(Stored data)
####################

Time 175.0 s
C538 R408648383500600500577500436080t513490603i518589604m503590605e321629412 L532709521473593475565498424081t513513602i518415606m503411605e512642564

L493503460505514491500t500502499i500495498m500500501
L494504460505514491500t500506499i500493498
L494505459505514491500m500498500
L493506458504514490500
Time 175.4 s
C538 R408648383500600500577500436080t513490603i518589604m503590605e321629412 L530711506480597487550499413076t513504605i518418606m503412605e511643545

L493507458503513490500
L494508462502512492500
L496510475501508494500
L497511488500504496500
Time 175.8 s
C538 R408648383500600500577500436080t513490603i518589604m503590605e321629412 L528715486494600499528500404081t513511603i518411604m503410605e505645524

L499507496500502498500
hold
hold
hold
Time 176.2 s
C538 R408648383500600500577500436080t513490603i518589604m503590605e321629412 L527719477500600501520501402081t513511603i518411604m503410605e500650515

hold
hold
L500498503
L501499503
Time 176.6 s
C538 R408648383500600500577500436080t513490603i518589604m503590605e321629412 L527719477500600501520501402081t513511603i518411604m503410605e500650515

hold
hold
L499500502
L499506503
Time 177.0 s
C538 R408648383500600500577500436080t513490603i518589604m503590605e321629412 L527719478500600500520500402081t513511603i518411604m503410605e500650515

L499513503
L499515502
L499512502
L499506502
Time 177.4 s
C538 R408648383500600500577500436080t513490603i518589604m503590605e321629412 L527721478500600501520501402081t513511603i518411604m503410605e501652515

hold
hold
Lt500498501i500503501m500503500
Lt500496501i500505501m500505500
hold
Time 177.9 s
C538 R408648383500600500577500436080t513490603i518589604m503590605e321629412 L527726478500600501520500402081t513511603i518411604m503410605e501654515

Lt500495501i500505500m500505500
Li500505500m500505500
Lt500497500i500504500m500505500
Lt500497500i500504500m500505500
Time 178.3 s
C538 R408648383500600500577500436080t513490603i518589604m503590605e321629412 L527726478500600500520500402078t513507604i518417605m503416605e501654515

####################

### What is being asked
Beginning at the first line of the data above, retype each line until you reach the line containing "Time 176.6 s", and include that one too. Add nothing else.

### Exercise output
Time 175.0 s
C538 R408648383500600500577500436080t513490603i518589604m503590605e321629412 L532709521473593475565498424081t513513602i518415606m503411605e512642564

L493503460505514491500t500502499i500495498m500500501
L494504460505514491500t500506499i500493498
L494505459505514491500m500498500
L493506458504514490500
Time 175.4 s
C538 R408648383500600500577500436080t513490603i518589604m503590605e321629412 L530711506480597487550499413076t513504605i518418606m503412605e511643545

L493507458503513490500
L494508462502512492500
L496510475501508494500
L497511488500504496500
Time 175.8 s
C538 R408648383500600500577500436080t513490603i518589604m503590605e321629412 L528715486494600499528500404081t513511603i518411604m503410605e505645524

L499507496500502498500
hold
hold
hold
Time 176.2 s
C538 R408648383500600500577500436080t513490603i518589604m503590605e321629412 L527719477500600501520501402081t513511603i518411604m503410605e500650515

hold
hold
L500498503
L501499503
Time 176.6 s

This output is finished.